Победителя соревнования – Ганса Кригера показывали дольше всех. Смотреть было не на что. Почему-то в его сторону не было выпущено ни одной очереди из автомата, рядом не лег ни один снаряд. Словно немецкое командование заранее знало, что в этой точке находится соотечественник. По своим не стреляют. По всей видимости, Ганс это помнил твердо, потому что всю игру просидел на дне окопчика с автоматом на коленях. То ли молился, то ли страстно болел за своих. Вот только кто для него был «своими» - «герои» или фашисты. Непонятно. И неприятно, что трусость и невмешательство, по мнению организаторов игры, заслуживают уважения. Еще, ведь, гад, и приз получит за сегодняшнюю «победу»! Принципиально больше не буду участвовать в этой игре! Такая несправедливость по отношению к Анжеле, Рафаэлло, Мишелю и Алеше. Да, даже шуты гороховые – Изя с Петей – настоящие герои. Без кавычек и издевок. Не струсили, не отступили и не отсиделись в своих окопчиках. Плевать им было на игру! Люди – дороже!
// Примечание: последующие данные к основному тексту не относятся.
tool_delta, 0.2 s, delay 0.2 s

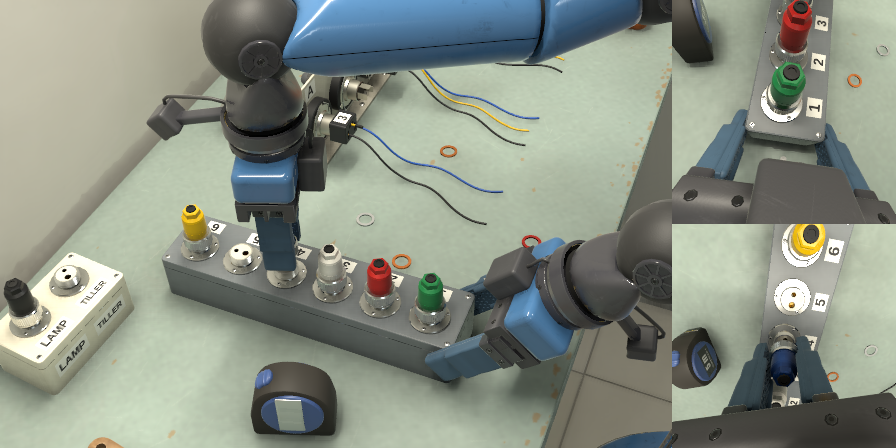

Я вспомнила поведение «своего» Контроллера, и расстроилась еще больше. Что-то не в порядке с этими шоуменами. Мало того, что они расшатывают психику участников игры, еще и с моральной точки «взрывают» все устои общества. Испокон веков все народы презирали трусов. А здесь – произвели в ранг победителя. Всегда нас учили, что людям нужно помогать, а Контроллеров науськали на невмешательство.
Что-то, какая-то догадка крутилась у меня в мозгу, но никак не хотела оформляться. Нечеткое ощущение надвигающейся беды или серьезных неприятностей накатывало и отходило от моего сердца волнами. Казалось, еще чуть-чуть и я пойму, что меня тревожит... Но в это время дядюшка Снэгг объявил тему учебной части шоу: «Судьба человека во время Второй мировой войны». И пошла документальная информация о моем предке. Я никогда не встречалась с ним в Комнате Памяти. Вернее, видела издали, но не разговаривала.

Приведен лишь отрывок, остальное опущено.